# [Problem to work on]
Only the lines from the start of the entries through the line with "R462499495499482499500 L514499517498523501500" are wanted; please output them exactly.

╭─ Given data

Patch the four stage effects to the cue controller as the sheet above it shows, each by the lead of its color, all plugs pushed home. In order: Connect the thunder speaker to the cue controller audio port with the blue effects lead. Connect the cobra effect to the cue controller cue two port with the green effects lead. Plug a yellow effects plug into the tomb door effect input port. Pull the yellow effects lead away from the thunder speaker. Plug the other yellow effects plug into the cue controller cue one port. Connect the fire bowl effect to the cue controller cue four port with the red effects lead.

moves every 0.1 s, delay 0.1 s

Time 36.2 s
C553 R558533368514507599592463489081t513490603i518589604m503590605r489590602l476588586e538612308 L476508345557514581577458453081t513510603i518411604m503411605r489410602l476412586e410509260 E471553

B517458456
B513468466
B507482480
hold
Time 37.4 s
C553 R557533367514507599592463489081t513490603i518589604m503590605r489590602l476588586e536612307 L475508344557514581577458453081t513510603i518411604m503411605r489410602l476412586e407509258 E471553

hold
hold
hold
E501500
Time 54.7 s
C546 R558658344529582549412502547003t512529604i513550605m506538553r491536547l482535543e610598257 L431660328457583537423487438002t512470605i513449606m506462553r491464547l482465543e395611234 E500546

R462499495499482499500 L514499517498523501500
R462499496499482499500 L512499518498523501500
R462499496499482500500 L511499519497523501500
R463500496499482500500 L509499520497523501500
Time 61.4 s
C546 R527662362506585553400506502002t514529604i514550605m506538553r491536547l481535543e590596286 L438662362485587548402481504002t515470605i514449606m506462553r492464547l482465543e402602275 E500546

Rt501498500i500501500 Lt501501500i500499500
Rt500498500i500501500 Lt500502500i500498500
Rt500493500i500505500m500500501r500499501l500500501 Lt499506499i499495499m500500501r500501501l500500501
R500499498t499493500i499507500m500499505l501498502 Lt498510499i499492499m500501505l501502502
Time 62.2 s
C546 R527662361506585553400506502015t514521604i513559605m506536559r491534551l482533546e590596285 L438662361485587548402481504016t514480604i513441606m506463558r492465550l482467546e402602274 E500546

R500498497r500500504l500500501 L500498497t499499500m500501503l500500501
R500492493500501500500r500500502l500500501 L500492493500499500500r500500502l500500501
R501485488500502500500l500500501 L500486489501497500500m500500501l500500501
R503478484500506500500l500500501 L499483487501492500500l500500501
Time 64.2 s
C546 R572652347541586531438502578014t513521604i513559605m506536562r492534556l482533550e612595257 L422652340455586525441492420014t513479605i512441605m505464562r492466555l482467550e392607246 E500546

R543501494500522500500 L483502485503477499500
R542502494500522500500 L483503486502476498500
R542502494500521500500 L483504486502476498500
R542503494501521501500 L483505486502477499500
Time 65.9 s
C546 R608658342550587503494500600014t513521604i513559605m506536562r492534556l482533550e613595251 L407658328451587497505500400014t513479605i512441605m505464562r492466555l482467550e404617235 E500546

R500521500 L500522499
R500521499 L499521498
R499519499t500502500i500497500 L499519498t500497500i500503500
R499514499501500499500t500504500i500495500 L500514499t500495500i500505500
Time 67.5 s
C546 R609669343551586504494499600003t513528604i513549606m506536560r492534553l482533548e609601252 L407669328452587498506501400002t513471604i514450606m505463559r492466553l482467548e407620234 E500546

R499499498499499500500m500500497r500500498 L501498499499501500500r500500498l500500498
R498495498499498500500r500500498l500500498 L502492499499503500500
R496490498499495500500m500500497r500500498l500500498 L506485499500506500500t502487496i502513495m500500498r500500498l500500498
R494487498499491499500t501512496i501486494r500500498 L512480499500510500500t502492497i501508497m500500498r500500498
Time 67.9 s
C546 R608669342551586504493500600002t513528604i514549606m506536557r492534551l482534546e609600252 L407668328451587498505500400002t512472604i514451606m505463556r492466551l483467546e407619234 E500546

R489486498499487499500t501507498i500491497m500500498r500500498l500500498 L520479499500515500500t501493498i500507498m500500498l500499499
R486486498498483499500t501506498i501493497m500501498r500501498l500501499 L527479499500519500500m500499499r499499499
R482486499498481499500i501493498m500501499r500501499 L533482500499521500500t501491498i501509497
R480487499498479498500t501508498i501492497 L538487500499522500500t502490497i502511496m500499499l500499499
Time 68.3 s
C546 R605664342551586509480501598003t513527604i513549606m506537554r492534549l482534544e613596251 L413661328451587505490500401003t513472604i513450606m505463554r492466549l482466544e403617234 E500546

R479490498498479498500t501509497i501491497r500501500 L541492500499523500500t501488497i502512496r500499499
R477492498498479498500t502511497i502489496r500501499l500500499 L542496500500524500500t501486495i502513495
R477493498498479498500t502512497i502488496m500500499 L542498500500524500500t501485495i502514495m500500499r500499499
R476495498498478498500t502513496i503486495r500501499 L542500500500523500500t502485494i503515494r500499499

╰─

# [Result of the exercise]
Patch the four stage effects to the cue controller as the sheet above it shows, each by the lead of its color, all plugs pushed home. In order: Connect the thunder speaker to the cue controller audio port with the blue effects lead. Connect the cobra effect to the cue controller cue two port with the green effects lead. Plug a yellow effects plug into the tomb door effect input port. Pull the yellow effects lead away from the thunder speaker. Plug the other yellow effects plug into the cue controller cue one port. Connect the fire bowl effect to the cue controller cue four port with the red effects lead.

moves every 0.1 s, delay 0.1 s

Time 36.2 s
C553 R558533368514507599592463489081t513490603i518589604m503590605r489590602l476588586e538612308 L476508345557514581577458453081t513510603i518411604m503411605r489410602l476412586e410509260 E471553

B517458456
B513468466
B507482480
hold
Time 37.4 s
C553 R557533367514507599592463489081t513490603i518589604m503590605r489590602l476588586e536612307 L475508344557514581577458453081t513510603i518411604m503411605r489410602l476412586e407509258 E471553

hold
hold
hold
E501500
Time 54.7 s
C546 R558658344529582549412502547003t512529604i513550605m506538553r491536547l482535543e610598257 L431660328457583537423487438002t512470605i513449606m506462553r491464547l482465543e395611234 E500546

R462499495499482499500 L514499517498523501500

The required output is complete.